RBob, could you explain that lookup argument again? I still don't understand why it's going for a number that's farther away than closer. Or, does it just go for the next higher number?

 

Yes, it's a LOT of work. Especially when you have a family and other committments.

 

I'm not sure of your question. The lookup arg (223) is not used as the answer of the lookup. It is only used to locate the proper entry within the table. Here is an example of a 2D lookup being done on a completely different table. Here is the table:

Within the ECM RPM values are stored as the RPM divided by 25. So 4000 RPM is the value 160 (4000 / 25 = 160). On a 17 byte table (such as above) a 16 point interpolation is done. There are also 16 'counts' between rows.

OK, engine is at 4000 RPM (ECM value of 160), to locate the proper row(s) the ECM divides the lookup arg (160) by 16 and gets 10. The ECM will use rows 10 & 11 in the result. In turn the result will be 100 (the 4000 RPM row). Even though row 11 was also used.

Another lookup, now the RPM is 4200 (4200 / 25 = 168), to locate the proper row(s) the ECM divides the lookup arg (168) by 16 and gets 10.5. The ECM uses rows 10 & 11 again. However, when the ECM interpolates between rows 10 & 11 the result is 97. This is a value that is halfway between the row 10 & 11 values.

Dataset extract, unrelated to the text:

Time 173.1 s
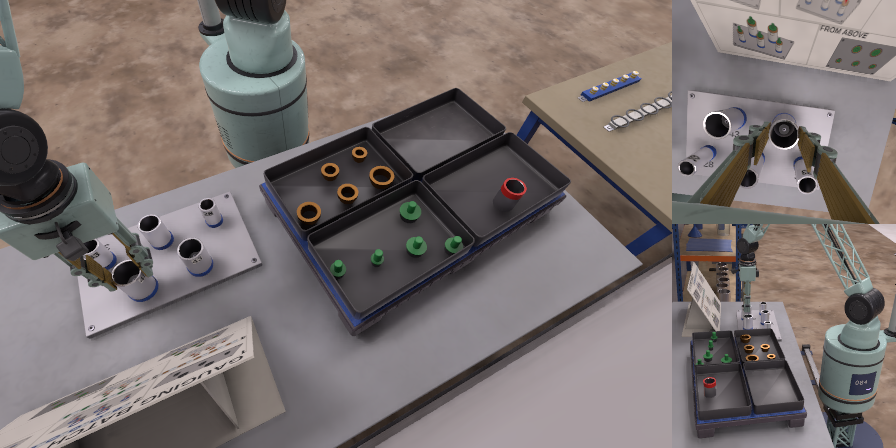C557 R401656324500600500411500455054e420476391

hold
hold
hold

Another lookup, now the RPM is 4300 (4300 / 25 = 172), to locate the proper row(s) the ECM divides the lookup arg (172) by 16 and gets 10.75. The ECM uses rows 10 & 11 again. However, when the ECM interpolates between rows 10 & 11 the result is 95.5 (ECM will round to 96). This is a value that is 3/4's between the row 10 & 11 values.

RBob.

 

Excellent; I understand the lookup method now. So the table merely defines several "boundaries" and the ECM determines where it needs to be by either having the same value as a "boundary" (as in the 4000 RPM example), or by mathematically determining between "boundaries" (as in the 4200 RPM example). I guess they did this to save space so they could stuff more code into a chip, instead of accounting for every single RPM value (in this case)?